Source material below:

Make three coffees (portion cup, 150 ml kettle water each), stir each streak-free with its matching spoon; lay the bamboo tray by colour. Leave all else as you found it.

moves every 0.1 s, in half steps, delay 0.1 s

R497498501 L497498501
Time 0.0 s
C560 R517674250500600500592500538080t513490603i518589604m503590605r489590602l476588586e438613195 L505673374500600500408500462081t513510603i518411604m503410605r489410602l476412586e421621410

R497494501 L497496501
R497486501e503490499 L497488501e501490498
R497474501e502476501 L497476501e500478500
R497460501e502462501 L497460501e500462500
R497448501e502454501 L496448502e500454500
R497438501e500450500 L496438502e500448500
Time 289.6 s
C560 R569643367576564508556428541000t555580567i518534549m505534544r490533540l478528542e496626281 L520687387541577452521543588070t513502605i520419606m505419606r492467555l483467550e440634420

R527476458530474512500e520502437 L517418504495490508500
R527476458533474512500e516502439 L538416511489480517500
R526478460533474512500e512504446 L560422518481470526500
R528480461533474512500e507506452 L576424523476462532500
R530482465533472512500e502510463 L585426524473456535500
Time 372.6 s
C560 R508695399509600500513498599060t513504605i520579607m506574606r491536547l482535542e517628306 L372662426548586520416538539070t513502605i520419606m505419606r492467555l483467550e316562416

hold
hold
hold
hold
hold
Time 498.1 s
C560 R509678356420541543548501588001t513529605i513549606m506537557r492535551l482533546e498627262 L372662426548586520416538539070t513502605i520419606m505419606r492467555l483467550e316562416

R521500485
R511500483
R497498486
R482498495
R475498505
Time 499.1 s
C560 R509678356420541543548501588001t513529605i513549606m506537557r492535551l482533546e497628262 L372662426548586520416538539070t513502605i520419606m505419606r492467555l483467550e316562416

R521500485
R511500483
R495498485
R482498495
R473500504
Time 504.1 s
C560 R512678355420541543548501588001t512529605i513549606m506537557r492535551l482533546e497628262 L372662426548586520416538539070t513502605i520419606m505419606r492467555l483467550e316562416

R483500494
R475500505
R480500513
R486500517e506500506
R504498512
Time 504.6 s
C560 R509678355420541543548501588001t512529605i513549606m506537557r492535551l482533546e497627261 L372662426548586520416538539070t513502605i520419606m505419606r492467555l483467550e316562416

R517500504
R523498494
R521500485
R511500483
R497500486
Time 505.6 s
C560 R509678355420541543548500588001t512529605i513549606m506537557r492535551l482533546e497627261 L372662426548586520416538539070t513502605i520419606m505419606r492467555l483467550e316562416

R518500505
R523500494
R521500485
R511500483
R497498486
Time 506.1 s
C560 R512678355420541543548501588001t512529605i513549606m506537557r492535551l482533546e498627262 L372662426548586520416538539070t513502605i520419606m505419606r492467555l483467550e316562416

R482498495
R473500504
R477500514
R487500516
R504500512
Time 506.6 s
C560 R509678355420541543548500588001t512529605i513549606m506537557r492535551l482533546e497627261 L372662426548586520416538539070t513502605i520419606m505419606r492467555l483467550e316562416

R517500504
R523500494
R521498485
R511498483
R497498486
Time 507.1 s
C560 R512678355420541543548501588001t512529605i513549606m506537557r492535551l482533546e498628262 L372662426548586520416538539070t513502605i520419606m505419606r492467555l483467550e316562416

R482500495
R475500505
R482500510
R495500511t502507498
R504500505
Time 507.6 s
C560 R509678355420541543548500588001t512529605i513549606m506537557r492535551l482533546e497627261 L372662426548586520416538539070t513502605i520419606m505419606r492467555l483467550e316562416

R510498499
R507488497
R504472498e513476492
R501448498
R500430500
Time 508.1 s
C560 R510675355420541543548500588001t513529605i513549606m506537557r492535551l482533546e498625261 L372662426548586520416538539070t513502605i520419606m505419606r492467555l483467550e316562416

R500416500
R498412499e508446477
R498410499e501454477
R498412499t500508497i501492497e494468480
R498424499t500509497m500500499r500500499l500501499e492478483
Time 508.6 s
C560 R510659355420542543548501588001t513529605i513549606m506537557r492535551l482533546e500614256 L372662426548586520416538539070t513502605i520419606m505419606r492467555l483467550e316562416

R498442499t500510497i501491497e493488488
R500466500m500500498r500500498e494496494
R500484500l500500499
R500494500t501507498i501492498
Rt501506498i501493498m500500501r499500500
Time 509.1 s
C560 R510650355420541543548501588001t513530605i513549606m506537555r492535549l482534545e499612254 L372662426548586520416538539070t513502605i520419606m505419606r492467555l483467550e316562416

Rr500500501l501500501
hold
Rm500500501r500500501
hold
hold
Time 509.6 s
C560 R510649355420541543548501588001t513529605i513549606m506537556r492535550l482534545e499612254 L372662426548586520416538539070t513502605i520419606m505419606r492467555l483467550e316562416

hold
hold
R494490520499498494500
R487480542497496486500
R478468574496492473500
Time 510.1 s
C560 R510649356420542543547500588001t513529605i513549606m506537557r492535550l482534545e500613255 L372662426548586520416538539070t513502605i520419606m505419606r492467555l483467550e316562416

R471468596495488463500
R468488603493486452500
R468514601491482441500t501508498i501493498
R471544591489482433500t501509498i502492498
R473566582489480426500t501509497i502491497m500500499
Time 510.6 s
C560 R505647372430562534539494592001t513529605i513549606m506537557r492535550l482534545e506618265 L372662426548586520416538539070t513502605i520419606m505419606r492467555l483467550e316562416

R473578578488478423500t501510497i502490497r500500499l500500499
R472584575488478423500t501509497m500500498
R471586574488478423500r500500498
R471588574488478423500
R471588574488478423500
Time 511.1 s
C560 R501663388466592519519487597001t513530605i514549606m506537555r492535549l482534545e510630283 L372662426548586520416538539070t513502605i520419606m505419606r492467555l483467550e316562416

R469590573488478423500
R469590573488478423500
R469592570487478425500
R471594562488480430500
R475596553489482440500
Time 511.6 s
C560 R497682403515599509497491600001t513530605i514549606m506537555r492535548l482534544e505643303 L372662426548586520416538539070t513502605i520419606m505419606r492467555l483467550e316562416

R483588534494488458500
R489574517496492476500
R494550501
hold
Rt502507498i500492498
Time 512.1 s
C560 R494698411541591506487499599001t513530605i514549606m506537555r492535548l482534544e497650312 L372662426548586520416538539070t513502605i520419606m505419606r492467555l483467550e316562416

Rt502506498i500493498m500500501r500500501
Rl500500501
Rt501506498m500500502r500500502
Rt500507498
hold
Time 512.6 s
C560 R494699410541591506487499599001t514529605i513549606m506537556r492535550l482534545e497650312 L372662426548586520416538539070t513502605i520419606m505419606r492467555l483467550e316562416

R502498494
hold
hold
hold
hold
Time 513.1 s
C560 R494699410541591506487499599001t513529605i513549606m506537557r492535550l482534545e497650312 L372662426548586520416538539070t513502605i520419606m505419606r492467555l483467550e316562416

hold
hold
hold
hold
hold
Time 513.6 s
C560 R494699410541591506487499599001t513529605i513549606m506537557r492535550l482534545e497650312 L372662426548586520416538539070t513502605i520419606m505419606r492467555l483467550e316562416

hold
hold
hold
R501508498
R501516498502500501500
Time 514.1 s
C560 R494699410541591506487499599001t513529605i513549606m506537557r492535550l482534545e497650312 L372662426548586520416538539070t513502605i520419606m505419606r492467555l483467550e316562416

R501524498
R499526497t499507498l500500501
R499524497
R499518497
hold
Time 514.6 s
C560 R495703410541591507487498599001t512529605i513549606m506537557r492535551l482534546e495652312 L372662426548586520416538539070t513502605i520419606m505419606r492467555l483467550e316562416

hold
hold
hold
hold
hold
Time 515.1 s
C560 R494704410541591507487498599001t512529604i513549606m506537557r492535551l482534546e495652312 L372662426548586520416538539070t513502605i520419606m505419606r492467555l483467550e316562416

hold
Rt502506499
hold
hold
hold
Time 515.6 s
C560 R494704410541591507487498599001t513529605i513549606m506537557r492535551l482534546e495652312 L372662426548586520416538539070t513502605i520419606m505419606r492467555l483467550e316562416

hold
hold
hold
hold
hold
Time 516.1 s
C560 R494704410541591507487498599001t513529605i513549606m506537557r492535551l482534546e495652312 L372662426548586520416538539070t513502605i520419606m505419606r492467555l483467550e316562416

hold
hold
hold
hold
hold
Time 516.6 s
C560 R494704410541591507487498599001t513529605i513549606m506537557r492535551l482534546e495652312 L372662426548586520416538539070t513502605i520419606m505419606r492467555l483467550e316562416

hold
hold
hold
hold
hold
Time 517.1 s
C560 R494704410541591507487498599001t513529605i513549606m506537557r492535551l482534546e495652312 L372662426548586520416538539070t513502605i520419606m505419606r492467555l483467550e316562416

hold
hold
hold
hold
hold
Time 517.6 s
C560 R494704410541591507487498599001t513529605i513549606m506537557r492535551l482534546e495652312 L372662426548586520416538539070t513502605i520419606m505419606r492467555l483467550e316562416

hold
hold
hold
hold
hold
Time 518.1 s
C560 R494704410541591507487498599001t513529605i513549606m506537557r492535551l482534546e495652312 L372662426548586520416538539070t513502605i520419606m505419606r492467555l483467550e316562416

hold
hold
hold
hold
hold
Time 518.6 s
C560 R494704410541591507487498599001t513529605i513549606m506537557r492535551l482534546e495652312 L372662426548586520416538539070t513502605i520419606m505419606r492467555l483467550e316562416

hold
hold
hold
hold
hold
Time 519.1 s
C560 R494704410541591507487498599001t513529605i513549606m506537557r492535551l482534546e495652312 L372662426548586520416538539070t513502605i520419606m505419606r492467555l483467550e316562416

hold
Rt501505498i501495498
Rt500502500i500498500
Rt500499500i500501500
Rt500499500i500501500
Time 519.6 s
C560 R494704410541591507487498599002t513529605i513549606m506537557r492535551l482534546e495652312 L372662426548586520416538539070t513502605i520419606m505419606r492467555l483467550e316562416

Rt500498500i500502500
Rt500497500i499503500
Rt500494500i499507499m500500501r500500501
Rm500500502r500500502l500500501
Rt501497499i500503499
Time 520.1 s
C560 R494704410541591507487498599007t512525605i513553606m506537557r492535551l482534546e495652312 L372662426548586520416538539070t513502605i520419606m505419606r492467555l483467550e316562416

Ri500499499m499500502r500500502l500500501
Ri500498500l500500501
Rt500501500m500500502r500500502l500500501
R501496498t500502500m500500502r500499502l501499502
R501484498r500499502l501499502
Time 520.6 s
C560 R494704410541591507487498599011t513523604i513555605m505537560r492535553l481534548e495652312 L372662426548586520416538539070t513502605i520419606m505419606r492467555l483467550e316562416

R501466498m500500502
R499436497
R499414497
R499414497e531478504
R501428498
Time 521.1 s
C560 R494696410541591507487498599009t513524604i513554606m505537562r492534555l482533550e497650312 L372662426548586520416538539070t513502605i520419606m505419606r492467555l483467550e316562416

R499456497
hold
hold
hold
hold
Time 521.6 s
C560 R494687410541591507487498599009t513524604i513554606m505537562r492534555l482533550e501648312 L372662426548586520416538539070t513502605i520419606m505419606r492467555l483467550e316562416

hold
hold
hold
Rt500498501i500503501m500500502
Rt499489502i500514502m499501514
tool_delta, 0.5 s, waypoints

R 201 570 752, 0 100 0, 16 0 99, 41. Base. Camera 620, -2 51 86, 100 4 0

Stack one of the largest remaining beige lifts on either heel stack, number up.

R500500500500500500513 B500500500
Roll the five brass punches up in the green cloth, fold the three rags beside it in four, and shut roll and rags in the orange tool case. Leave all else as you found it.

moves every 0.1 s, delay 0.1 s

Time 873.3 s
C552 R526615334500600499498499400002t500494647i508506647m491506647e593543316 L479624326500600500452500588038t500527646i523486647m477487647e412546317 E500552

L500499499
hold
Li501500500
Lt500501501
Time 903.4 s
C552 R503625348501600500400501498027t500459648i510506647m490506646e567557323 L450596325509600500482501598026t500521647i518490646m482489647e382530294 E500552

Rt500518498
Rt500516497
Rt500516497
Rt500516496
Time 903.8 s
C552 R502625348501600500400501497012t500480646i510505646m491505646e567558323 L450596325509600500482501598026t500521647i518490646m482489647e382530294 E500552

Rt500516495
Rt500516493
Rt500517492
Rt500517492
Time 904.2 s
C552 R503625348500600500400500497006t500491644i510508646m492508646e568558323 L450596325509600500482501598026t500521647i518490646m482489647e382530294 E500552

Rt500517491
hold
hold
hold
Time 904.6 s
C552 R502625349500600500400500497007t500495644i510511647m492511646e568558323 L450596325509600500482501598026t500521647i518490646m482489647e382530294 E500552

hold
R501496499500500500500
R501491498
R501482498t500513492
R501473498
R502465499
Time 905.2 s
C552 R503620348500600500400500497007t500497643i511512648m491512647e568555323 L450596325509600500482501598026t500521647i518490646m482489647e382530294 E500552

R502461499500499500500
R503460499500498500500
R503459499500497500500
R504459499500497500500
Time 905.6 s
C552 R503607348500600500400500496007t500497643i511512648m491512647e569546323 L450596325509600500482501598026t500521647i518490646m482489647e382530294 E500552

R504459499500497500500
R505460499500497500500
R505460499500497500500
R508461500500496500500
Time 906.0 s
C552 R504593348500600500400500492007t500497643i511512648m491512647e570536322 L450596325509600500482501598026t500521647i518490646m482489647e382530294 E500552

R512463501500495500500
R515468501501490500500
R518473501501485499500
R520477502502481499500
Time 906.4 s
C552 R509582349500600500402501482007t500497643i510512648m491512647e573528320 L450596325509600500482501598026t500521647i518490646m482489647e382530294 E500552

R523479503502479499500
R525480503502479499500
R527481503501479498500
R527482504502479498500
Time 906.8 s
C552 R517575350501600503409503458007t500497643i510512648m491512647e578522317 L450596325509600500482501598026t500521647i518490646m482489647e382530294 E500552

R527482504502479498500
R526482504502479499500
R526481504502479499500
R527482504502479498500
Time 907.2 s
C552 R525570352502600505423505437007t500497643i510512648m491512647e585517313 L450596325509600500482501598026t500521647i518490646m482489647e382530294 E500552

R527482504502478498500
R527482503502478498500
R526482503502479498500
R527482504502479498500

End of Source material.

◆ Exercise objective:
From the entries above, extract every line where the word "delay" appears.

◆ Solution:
moves every 0.1 s, in half steps, delay 0.1 s
moves every 0.1 s, delay 0.1 s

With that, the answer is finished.